How accurate is `md5sum`?

MD5 is broken for this purpose against an intelligent adversary. It is possible to maliciously construct two different blocks of data that produce the same MD5 hash.

However, it is entirely suitable (though there are almost certainly better ways) to use MD5 to protect against inadvertent data corruption in transit or in storage. While it is conceivable that such an event could cause the MD5 hash to be the same, the probability is so low that it's almost unimaginable that it would be a probability worth worrying about. Failures caused by background radiation, tunneling, static, and dozens of other sources would be orders of magnitude more probable.

Even if you had a quadrillion units of data, the probability that a mismatched MD5 would produce an MD5 hash belonging to one of those quadrillion units is much less than one in a quadrillion.


MD5 is a hash. It basically maps the entire content of a file into a small string which is 16 bytes long IIRC.

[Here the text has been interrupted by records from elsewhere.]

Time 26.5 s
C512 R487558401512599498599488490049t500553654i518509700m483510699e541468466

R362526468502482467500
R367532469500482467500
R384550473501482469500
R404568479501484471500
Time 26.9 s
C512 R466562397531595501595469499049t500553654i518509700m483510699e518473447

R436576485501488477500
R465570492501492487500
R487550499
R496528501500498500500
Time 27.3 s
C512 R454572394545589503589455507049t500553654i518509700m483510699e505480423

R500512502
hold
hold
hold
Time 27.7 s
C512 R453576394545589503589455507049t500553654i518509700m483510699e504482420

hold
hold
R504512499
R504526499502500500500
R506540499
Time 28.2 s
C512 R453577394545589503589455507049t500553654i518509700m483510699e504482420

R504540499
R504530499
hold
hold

There will obviously be multiple files which hash to the same MD5 sum. Therefore, a matching MD5 sum is no guarantee of an exact match between files.

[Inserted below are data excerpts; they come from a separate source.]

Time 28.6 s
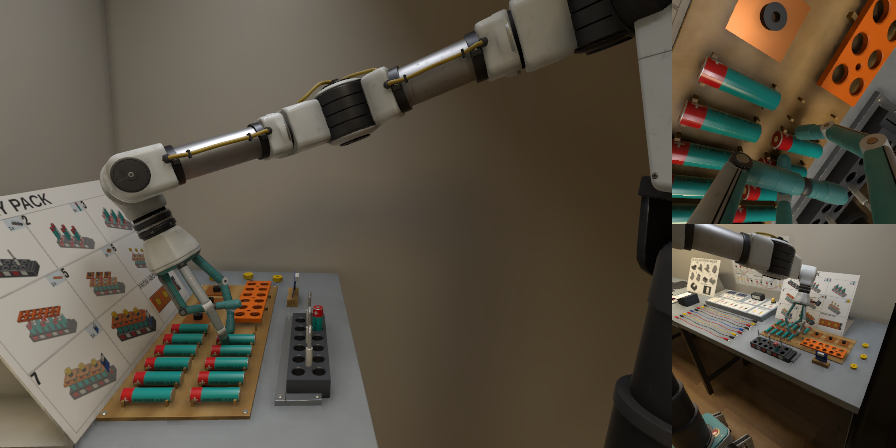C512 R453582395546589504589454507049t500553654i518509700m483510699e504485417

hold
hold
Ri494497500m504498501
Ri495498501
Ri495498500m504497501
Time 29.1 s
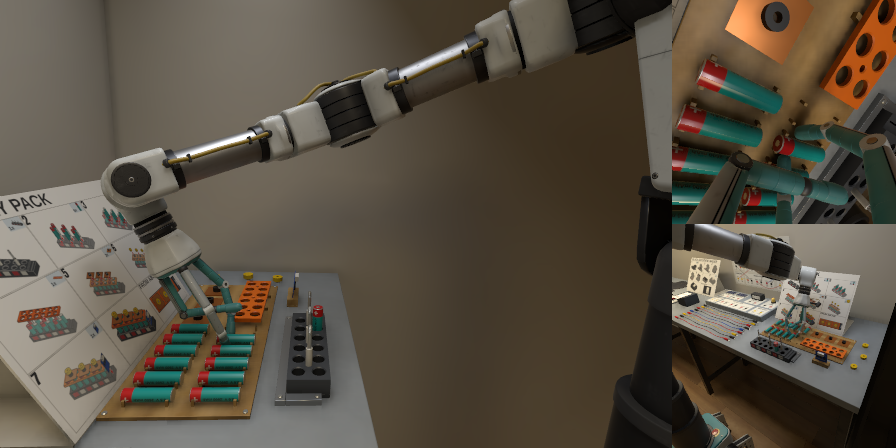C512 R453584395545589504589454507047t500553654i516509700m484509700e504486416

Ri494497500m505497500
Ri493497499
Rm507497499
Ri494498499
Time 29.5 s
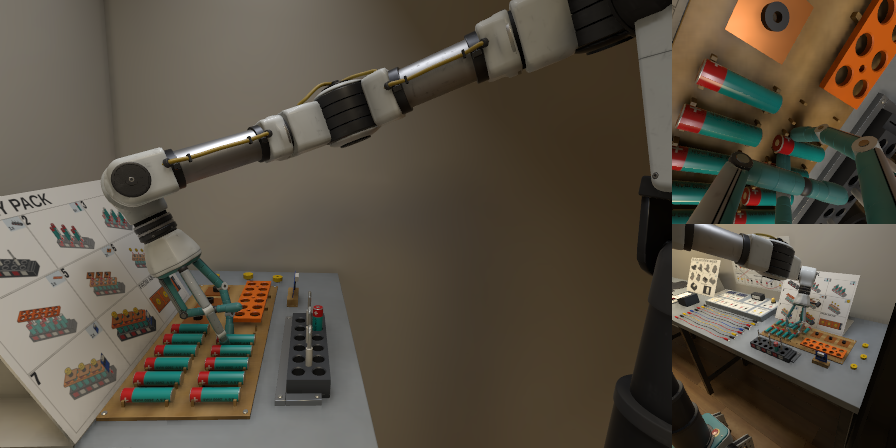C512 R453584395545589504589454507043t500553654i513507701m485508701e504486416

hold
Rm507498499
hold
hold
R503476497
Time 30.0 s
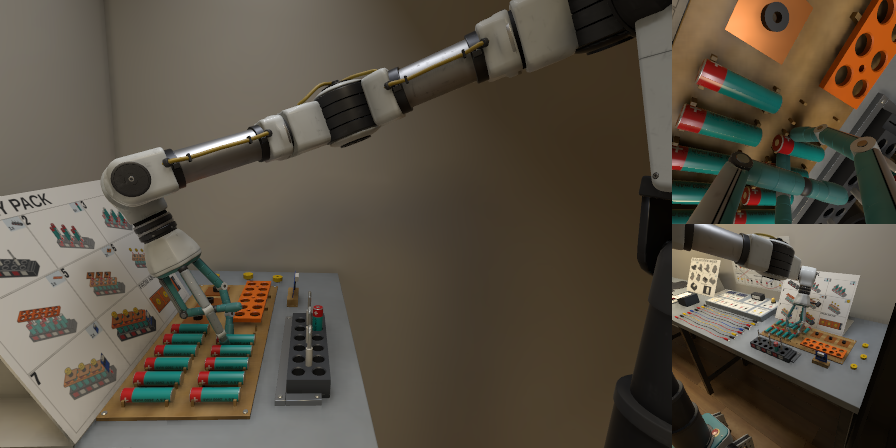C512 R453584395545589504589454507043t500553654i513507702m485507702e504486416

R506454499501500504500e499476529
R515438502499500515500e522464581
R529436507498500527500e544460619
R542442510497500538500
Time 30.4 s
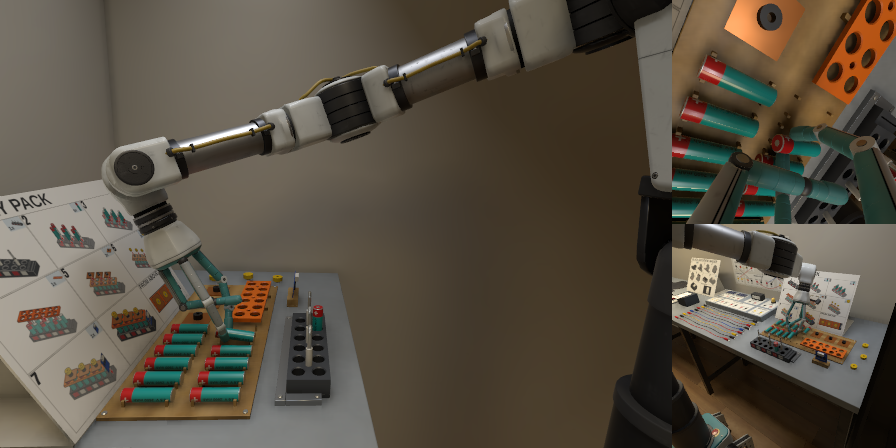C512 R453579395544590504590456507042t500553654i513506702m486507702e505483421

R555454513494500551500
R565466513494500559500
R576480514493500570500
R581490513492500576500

There is no threshold as such because the of the way hashes work. So an MD5 sum can detect even a single bit change. However, lots of single bit changes together may cause the MD5 hash to be the same. It is therefore quite reasonable to use MD5 to validate file integrity against random corruption but no if malicious intent is possible as someone could modify a file while making sure the MD5 hash is the same.

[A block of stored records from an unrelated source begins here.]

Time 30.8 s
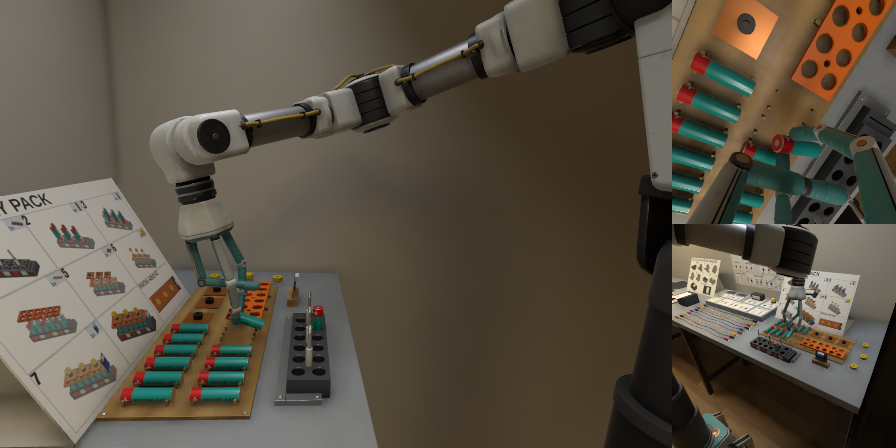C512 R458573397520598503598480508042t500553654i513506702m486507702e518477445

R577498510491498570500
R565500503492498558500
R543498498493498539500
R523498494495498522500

An MD5-Hash consists of 128bits. A single flipped bit in the source flips (on average) 64 bits in the hash.

Probability of two hashes accidentally colliding is 1/2^128 which is 1 in 340 undecillion 282 decillion 366 nonillion 920 octillion 938 septillion 463 sextillion 463 quintillion 374 quadrillion 607 trillion 431 billion 768 million 211 thousand 456.

However if you keep all hashes then thanks to birthday paradox probability is a bit higher. To have 50% chance of any hash colliding you need 2^64 hashes. This means that to get a collision, on average, you'll need to hash 6 billion files per second for 100 years.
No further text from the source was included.